AWS Database Cost Optimization
How to Reduce AWS RDS Costs - Rightsizing, Reservations, and Aurora Migration
RDS is consistently the second-biggest line item on startup AWS bills. Unlike EC2, it's harder to rightsize, easier to over-commit, and almost always over-provisioned from day one.
Why RDS Is Chronically Over-Provisioned
The launch pattern
At launch, an engineer sizes the database conservatively - "we might get a spike" - and picks a db.r5.xlarge. Six months later, the product has 50K users and the database is running at 12% CPU and 30% RAM.
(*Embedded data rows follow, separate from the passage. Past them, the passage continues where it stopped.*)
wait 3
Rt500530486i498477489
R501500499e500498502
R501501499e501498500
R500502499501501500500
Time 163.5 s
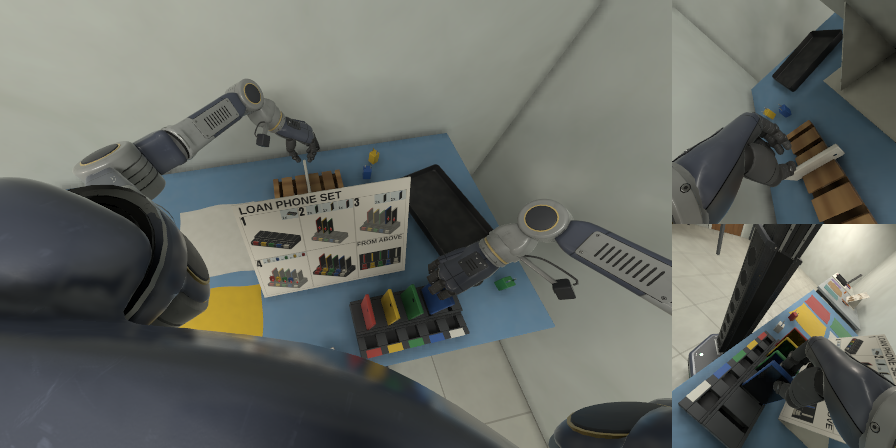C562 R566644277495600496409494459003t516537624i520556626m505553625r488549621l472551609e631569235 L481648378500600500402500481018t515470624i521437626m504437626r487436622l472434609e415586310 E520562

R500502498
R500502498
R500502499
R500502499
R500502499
Nobody proposes downsizing it because database migrations are risky and scary. So it keeps running. Multi-AZ doubles the cost. The bill compounds.
The hidden cost leaks
- gp2 storage (20% more expensive than gp3 with no performance benefit at most sizes)
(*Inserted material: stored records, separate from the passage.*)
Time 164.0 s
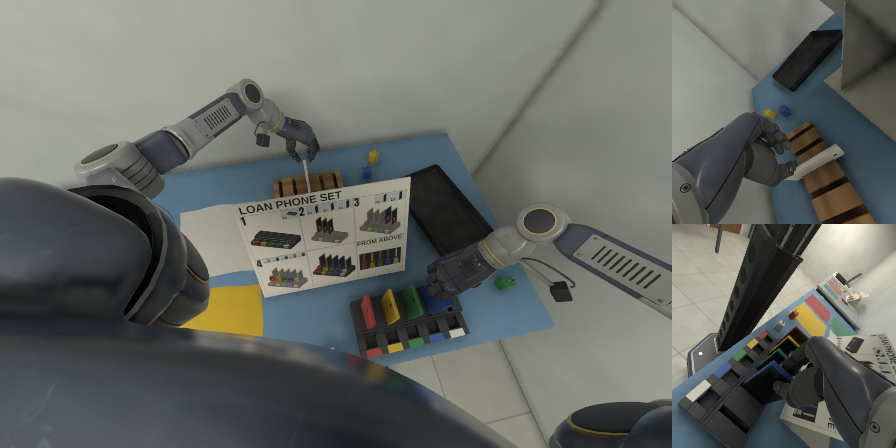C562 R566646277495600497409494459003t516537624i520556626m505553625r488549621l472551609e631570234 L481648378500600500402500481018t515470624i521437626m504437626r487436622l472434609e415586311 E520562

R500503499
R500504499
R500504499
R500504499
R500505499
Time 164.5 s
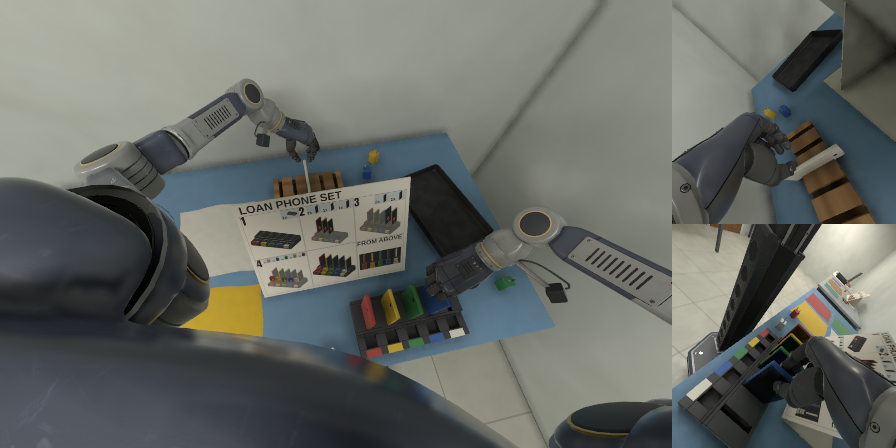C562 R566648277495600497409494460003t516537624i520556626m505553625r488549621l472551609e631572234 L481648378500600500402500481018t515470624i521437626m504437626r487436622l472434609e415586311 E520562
- Provisioned IOPS (io1/io2) for workloads that don't need them
- Multi-AZ for dev and staging environments
- No Reserved Instances (paying 42% more on On-Demand)
- Automated snapshots with no retention lifecycle
RDS Rightsizing: Instance + Storage
Instance rightsizing
Use CloudWatch metrics: CPUUtilization, FreeableMemory, DatabaseConnections, and ReadIOPS / WriteIOPS.
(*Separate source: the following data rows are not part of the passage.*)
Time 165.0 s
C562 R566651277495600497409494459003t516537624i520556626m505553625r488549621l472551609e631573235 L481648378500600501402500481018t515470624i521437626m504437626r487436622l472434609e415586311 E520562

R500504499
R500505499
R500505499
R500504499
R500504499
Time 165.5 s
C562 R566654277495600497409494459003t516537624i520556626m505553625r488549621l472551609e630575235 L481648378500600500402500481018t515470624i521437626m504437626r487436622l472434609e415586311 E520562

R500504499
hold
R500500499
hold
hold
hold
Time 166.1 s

If CPU is consistently below 30% and FreeableMemory is above 2GB, the instance is over-provisioned. Downsize by one instance class - not two - and monitor for 1 week before proceeding.
Safe pattern: Enable Performance Insights (free for 7-day retention) to understand query-level load before resizing. This tells you if the bottleneck is CPU, I/O, or connection count.
Storage optimization: gp2 → gp3
gp2 (old default)
- • $0.115/GB/month
- • IOPS burst via credit system (unreliable at scale)
- • IOPS and throughput cannot be set independently
- • 3 IOPS/GB baseline (300 IOPS minimum for 100GB)
gp3 (recommended)
- • $0.092/GB/month (20% cheaper)
- • 3,000 IOPS and 125 MB/s baseline included free
- • IOPS and throughput configurable independently
- • No burst - consistent, predictable performance
Migration is zero-downtime. AWS performs the storage conversion in the background with no reboot required. This is a single Terraform attribute change and saves 20% immediately.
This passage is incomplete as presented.